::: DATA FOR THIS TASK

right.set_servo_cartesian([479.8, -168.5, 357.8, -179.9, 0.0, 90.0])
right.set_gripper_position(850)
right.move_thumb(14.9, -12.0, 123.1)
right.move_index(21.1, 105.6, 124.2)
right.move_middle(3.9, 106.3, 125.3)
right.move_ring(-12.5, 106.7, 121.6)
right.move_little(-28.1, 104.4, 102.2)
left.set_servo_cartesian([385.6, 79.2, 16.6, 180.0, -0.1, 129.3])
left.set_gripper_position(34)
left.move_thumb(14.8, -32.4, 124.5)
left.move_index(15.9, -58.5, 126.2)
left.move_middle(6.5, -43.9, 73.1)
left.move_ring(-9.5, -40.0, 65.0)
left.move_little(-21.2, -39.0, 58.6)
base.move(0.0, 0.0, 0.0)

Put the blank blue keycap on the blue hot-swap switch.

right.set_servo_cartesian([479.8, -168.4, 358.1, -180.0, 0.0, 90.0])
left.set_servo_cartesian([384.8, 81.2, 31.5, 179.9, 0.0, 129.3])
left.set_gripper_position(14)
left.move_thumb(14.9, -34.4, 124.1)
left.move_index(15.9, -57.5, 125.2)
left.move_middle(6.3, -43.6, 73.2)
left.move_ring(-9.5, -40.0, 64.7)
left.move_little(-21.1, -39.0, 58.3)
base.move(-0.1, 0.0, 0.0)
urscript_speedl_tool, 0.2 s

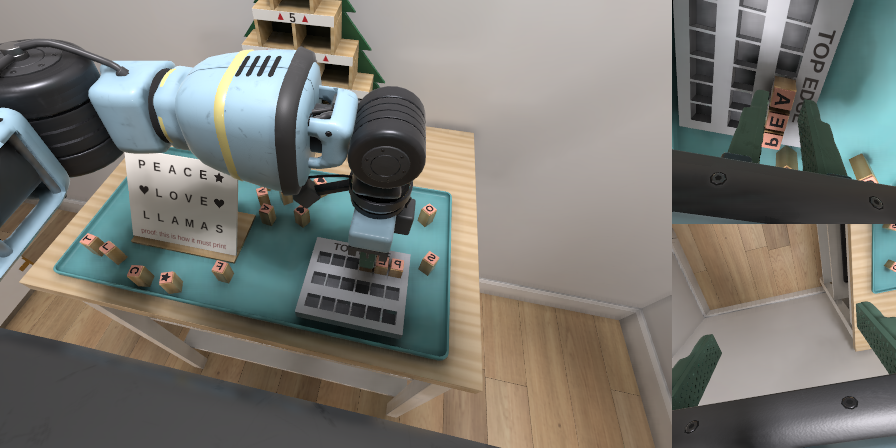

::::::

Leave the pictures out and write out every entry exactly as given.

right.set_servo_cartesian([479.8, -168.5, 357.8, -179.9, 0.0, 90.0])
right.set_gripper_position(850)
right.move_thumb(14.9, -12.0, 123.1)
right.move_index(21.1, 105.6, 124.2)
right.move_middle(3.9, 106.3, 125.3)
right.move_ring(-12.5, 106.7, 121.6)
right.move_little(-28.1, 104.4, 102.2)
left.set_servo_cartesian([385.6, 79.2, 16.6, 180.0, -0.1, 129.3])
left.set_gripper_position(34)
left.move_thumb(14.8, -32.4, 124.5)
left.move_index(15.9, -58.5, 126.2)
left.move_middle(6.5, -43.9, 73.1)
left.move_ring(-9.5, -40.0, 65.0)
left.move_little(-21.2, -39.0, 58.6)
base.move(0.0, 0.0, 0.0)

Put the blank blue keycap on the blue hot-swap switch.

right.set_servo_cartesian([479.8, -168.4, 358.1, -180.0, 0.0, 90.0])
left.set_servo_cartesian([384.8, 81.2, 31.5, 179.9, 0.0, 129.3])
left.set_gripper_position(14)
left.move_thumb(14.9, -34.4, 124.1)
left.move_index(15.9, -57.5, 125.2)
left.move_middle(6.3, -43.6, 73.2)
left.move_ring(-9.5, -40.0, 64.7)
left.move_little(-21.1, -39.0, 58.3)
base.move(-0.1, 0.0, 0.0)
urscript_speedl_tool, 0.2 s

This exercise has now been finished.